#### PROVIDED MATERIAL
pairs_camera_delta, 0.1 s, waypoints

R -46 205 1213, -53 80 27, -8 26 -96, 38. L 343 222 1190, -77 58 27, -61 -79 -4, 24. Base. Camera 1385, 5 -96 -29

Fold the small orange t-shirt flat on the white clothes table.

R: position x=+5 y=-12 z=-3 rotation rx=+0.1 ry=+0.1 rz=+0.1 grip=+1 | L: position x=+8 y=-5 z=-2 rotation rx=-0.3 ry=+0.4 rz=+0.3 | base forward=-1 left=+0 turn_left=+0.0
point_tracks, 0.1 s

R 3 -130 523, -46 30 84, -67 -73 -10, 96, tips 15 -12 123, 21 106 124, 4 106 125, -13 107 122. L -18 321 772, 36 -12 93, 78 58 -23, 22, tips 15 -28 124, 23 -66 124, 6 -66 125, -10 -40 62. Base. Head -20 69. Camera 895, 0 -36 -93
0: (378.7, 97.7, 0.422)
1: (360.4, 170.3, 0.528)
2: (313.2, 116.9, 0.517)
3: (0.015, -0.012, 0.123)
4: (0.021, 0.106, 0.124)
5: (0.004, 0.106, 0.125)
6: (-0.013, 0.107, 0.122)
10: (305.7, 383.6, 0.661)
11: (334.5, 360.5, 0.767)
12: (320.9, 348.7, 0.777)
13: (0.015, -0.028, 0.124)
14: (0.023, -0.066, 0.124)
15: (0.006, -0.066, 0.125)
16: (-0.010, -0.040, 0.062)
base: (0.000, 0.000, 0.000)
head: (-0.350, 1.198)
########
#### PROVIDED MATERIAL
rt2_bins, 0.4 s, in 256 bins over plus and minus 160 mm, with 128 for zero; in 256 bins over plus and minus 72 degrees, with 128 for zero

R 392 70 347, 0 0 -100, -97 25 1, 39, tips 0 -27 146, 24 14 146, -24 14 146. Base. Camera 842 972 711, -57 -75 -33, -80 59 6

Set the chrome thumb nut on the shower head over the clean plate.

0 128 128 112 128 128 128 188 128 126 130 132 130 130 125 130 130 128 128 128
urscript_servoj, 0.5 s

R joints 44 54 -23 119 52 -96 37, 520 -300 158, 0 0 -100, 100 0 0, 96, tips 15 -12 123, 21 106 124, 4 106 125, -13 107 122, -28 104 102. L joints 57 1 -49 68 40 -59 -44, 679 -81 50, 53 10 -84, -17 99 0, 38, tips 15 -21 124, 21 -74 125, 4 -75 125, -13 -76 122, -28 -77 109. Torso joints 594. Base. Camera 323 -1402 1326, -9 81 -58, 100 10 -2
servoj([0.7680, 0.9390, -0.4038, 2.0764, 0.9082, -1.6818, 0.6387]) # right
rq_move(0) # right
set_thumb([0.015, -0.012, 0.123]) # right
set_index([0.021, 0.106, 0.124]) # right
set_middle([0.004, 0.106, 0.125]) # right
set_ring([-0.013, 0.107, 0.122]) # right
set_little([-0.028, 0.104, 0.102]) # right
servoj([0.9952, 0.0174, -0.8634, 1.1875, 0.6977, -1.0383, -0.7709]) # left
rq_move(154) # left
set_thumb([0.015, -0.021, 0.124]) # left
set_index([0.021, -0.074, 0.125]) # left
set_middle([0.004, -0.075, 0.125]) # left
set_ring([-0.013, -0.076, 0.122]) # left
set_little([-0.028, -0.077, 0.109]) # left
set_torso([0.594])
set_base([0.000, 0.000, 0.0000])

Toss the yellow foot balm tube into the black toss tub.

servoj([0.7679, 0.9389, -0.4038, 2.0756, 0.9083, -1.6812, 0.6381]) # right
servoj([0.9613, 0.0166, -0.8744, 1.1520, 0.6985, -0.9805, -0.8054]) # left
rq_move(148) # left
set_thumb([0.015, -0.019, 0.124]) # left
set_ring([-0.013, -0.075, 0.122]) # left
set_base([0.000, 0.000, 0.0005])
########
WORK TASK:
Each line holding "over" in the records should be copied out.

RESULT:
rt2_bins, 0.4 s, in 256 bins over plus and minus 160 mm, with 128 for zero; in 256 bins over plus and minus 72 degrees, with 128 for zero
Set the chrome thumb nut on the shower head over the clean plate.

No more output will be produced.